Le Maroc n’aura pas à investir un dirham pour cela. Nous avons les 6 stades à Marrakech, Agadir, Casablanca, Rabat, Fès et à Tanger. En 2018, nous aurons également Tétouan. Ce sont des villes qui ont des stades aux normes de la FIFA, avec toutes les infrastructures qui vont avec. Les conditions sont idéales pour organiser une CAN à la hauteur des ambitions de l’Afrique. Le Maroc n’hésitera pas une seconde à répondre favorablement à une doléance de la CAF pour abriter cette CAN. D’ailleurs, en 2015, à cause de l’épidémie Ebola, le management camerounais nous avait privés de l’organisation de cette compétition. En 2019, nous remplacerons le Cameroun pour accueillir la CAN. C’est la revanche de l’histoire.
- Quelles sont les pistes pour mieux «vendre» le spectacle footballistique africain?

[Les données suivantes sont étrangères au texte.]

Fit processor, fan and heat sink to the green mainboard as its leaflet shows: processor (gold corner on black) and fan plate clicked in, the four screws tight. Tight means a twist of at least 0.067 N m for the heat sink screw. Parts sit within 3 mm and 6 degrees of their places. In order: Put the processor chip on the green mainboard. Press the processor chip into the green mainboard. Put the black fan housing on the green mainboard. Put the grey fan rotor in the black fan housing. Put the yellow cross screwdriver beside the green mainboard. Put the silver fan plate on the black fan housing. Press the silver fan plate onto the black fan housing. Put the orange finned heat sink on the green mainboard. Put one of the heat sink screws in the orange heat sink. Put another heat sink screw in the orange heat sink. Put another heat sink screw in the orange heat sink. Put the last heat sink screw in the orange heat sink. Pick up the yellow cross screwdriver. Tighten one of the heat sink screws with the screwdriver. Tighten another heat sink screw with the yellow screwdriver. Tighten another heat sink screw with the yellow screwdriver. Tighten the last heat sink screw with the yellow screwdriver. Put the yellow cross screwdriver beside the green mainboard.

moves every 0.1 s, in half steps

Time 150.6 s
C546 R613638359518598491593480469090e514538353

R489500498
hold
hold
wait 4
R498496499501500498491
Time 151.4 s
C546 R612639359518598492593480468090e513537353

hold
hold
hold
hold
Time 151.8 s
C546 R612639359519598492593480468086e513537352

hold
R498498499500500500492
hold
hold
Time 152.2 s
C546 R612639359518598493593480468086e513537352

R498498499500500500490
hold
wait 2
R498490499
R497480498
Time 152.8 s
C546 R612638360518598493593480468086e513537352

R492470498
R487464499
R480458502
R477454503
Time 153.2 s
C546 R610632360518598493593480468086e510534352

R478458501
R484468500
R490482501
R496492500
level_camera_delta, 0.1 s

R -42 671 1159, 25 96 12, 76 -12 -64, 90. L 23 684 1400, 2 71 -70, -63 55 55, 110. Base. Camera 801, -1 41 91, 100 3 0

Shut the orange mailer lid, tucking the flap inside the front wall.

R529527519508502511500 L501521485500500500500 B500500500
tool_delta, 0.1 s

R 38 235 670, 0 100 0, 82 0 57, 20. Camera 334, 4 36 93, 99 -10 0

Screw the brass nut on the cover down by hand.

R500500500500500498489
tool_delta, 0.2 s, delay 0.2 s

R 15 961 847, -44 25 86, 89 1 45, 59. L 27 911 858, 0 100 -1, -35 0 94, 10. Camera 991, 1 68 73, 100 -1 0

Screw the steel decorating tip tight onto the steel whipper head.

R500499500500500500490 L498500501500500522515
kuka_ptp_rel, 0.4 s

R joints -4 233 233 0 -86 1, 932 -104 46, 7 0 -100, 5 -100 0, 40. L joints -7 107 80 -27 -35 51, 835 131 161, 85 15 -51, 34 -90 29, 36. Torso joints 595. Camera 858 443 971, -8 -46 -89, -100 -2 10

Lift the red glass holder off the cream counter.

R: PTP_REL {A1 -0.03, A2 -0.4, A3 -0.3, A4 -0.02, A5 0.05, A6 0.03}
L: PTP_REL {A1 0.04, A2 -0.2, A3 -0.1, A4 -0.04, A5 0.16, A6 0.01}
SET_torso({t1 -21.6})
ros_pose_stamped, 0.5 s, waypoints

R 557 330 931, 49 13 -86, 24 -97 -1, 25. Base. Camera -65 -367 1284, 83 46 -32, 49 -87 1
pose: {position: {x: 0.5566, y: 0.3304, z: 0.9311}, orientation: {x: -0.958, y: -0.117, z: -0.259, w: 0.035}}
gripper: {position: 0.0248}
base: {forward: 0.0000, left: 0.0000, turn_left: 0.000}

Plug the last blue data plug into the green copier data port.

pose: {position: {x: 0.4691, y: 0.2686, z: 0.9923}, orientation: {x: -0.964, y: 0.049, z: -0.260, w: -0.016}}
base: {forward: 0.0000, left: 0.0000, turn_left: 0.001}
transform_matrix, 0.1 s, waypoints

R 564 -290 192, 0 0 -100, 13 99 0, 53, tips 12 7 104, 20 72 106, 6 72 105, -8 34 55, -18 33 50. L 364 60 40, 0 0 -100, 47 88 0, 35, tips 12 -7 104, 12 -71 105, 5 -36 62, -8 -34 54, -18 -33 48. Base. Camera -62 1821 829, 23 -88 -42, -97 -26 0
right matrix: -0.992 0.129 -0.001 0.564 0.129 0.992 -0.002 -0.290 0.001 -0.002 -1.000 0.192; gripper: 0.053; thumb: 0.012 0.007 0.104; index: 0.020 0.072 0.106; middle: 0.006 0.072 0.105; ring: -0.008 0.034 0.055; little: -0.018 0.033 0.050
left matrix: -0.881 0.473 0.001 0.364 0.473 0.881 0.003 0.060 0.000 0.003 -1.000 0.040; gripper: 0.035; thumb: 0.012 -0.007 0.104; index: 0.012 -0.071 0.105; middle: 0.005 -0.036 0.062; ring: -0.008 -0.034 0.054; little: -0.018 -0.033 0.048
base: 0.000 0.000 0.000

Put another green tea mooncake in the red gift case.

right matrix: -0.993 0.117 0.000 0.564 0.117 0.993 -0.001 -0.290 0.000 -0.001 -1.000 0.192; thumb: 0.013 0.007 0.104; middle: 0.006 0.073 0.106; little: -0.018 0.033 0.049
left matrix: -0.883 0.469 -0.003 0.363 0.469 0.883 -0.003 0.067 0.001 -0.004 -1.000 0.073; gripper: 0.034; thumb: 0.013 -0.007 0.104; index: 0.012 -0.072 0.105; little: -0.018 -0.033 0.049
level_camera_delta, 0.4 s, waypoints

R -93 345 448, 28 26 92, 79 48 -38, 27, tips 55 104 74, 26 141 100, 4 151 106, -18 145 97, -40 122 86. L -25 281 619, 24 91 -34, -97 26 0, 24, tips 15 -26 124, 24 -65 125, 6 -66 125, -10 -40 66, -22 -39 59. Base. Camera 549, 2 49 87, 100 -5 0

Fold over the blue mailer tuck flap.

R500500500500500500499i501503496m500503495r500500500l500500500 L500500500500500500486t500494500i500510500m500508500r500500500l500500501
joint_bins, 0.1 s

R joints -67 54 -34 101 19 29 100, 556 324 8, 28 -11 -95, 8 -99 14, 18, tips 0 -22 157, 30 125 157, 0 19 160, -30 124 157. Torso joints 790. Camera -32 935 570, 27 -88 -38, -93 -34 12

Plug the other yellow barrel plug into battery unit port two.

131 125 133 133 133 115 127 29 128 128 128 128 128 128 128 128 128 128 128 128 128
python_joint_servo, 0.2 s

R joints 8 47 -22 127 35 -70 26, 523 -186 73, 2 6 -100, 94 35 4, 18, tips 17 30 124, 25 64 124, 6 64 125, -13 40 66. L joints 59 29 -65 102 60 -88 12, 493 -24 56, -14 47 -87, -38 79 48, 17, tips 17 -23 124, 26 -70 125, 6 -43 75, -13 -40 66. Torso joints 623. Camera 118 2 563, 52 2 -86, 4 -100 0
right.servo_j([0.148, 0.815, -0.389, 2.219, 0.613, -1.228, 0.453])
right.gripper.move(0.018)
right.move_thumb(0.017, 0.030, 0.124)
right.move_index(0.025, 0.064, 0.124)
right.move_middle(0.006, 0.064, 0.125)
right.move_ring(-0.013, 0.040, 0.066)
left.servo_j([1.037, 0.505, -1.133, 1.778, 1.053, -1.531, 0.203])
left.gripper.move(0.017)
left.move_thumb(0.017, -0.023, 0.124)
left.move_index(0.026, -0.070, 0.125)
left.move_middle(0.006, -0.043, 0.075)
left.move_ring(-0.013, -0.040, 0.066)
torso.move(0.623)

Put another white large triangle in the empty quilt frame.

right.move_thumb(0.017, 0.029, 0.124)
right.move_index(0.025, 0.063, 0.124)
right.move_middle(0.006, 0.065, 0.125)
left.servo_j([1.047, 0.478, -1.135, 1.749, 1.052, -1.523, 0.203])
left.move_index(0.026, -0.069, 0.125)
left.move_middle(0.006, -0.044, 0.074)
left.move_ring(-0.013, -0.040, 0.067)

- C’est très simple. Le spectacle footballistique obéit aux mêmes règles que tous les autres spectacles. Il faut remplir trois conditions, conjuguées en même temps. Le niveau footballistique technique doit être garanti par des joueurs de haut niveau. Les équipes africaines ont fait beaucoup de progrès. Elles participent avec des joueurs qui sont aujourd’hui des stars dans les clubs européens. Cependant, faire jouer de grandes équipes sur des terrains avec des pelouses dégradées et dans des conditions difficiles, le niveau sera impacté. En plus, la décision de faire jouer la compétition en juin colle parfaitement à cet impératif. Avant, les joueurs qui évoluaient en Europe avaient du mal à quitter leurs clubs le mois de décembre et être absents pendant un mois alors qu’en juin les compétitions européennes ont baissé les rideaux.
La 3e condition a trait à l’effort de marketing et de télévision. Aujourd’hui, la CAF a fait beaucoup de progrès sur ce volet. Nous sommes à des niveaux de ventes des droits de télé très respectés, mais une variable, qui a été pendant longtemps oubliée, sera remise sur la table à partir de ce symposium. En effet, le football est un sport populaire. A ce titre, il ne peut être perçu uniquement sous le prisme mercantiliste. Il faut combiner l’autre approche ayant trait au volet social qui doit prendre en considération les populations pour garder l’engouement des africains pour leur football.